Caïn est là, et je n'ai pas envie de peser sur ses épaules. Je sais. Je sais sans vraiment y penser. Je sais qu'il a au moins aussi mal que moi. Je ne peux pas m'accrocher à lui avec mon regard d'enfant perdu, mon désespoir. Je ne peux pas. Et je n'ai pas la force de porter sa peine. Je suis la principale cause de cette peine. Si j'avais mieux su, mieux fait, si j'avais été un peu plus à la hauteur... Non, je ne peux pas lui ordonner de me céder une épaule pour pleurer comme je le fais toujours. Et encore moins lui donner la mienne. C'est ma faute. J'ai tout foiré. J'ai vraiment tout foiré. J'ai tout fait, mais ce n'était pas assez. Je m'effondre sur l'encadrement de la porte, à genoux sur le carrelage. Et je crie, je crie en espérant que t'entendes, dans ton monde de morphine. Et si ces cris pouvaient t'arracher ce qu'il te reste d'âme pour que tu ne reviennes pas ici, en Enfer, et que tu passes dans un monde qui te corresponde mieux. Et le cri suivant, je t'ordonne de revenir. De revenir tout de suite, parce qu'il est là, le vide. Le vide que j'ai tant craint les pieds sur la berge, tétanisé sur la plage. Il est là, le vide à ma vie. Un monde sans toi, je n'en veux pas. Je ne peux pas. Je ne peux pas vivre sans toi. Je vais mourir de chagrin. Tant que tu vis, je peux, si tu meurs, je ne peux plus rien. Caïn, pourquoi ? C'est toi qui m'a gardé en vie plus que quiconque, et le jour où tu meurs, je mourrai aussi, d'une balle dans la tête, en fumant les cigarettes qu'on a toujours voulu fumer enfant. Je te suivrais immédiatement, en silence, sans en parler à personne, sans faire chier personne. Mais elle, tu vois, je peux pas. Je peux pas rester comme ça, entre deux mondes par sa faute. Ni renoncer à elle, ni la suivre sans un mot. Je peux pas Caïn, je peux pas tout ça. Je peux plus rien, j'en peux plus, j'en veux plus. Caïn, laisse-moi partir, laisse-moi la laisser partir. Les mains sur la gorge, le vide, la poussière de mon existence, cette salope, cet amour, cet ange en a fait un enfer vide de sens.
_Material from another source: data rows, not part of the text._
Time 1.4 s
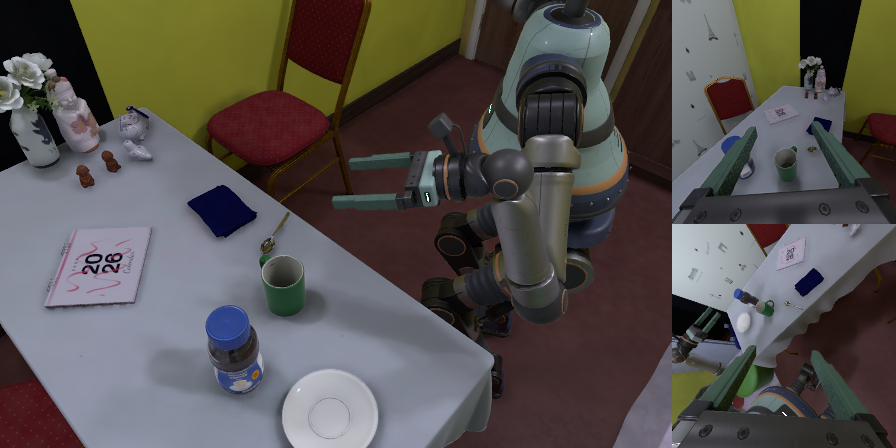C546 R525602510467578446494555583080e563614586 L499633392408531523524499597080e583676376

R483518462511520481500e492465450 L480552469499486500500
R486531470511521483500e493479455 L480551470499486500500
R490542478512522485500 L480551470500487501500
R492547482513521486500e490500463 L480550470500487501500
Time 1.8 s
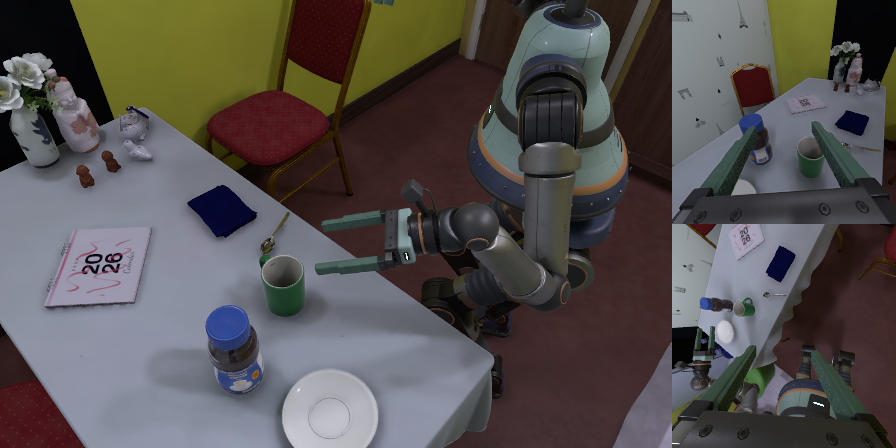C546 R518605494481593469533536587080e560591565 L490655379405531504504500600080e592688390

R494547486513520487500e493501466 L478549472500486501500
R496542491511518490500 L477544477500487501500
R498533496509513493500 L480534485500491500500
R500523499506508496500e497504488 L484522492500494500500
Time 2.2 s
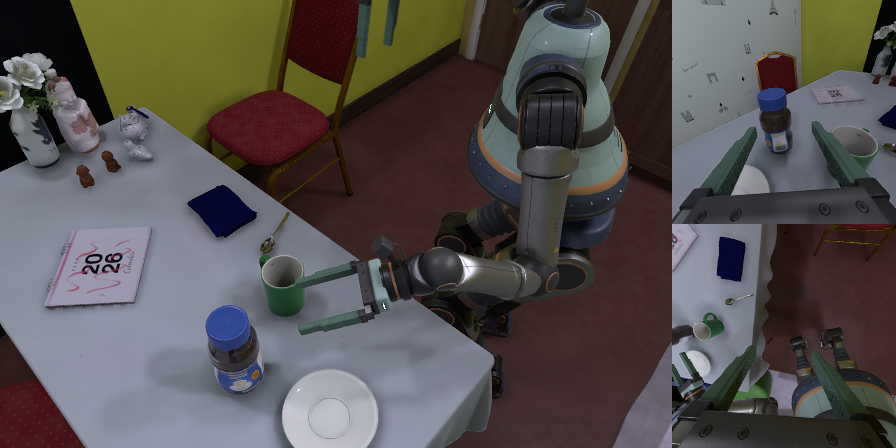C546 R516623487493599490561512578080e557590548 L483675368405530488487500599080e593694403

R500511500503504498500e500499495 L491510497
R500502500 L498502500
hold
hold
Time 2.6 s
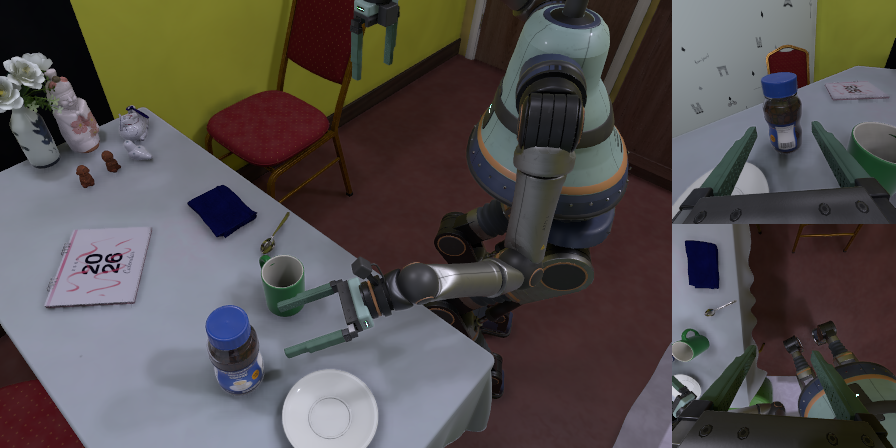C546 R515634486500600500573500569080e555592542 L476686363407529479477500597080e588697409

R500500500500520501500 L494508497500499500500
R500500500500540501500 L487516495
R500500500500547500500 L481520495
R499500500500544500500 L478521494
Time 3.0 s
On se ressemble trop, tous les trois. Si ce soir je t'utilise, pour calmer ma rage, ma rage pure contre l'existence, contre cet Enfer... Je sais que c'est Elle que je verrai à travers tes yeux. Que j'aimerai à travers toi. Que j'appellerai à travers toi. Je ne veux pas. Je traînerai sans doute Annabeth dans la boue de nombreuse fois. Je mépriserai ta sympathie, ton sourire solaire bien plus encore. Mais il y a une insulte que je ne peux pas te faire. C'est de penser à quelqu'un d'autre quand tu m'aimes.

Parce que je t'aime, plus que tout au monde, mon frère. Plus que tout, tu es ma raison de vivre.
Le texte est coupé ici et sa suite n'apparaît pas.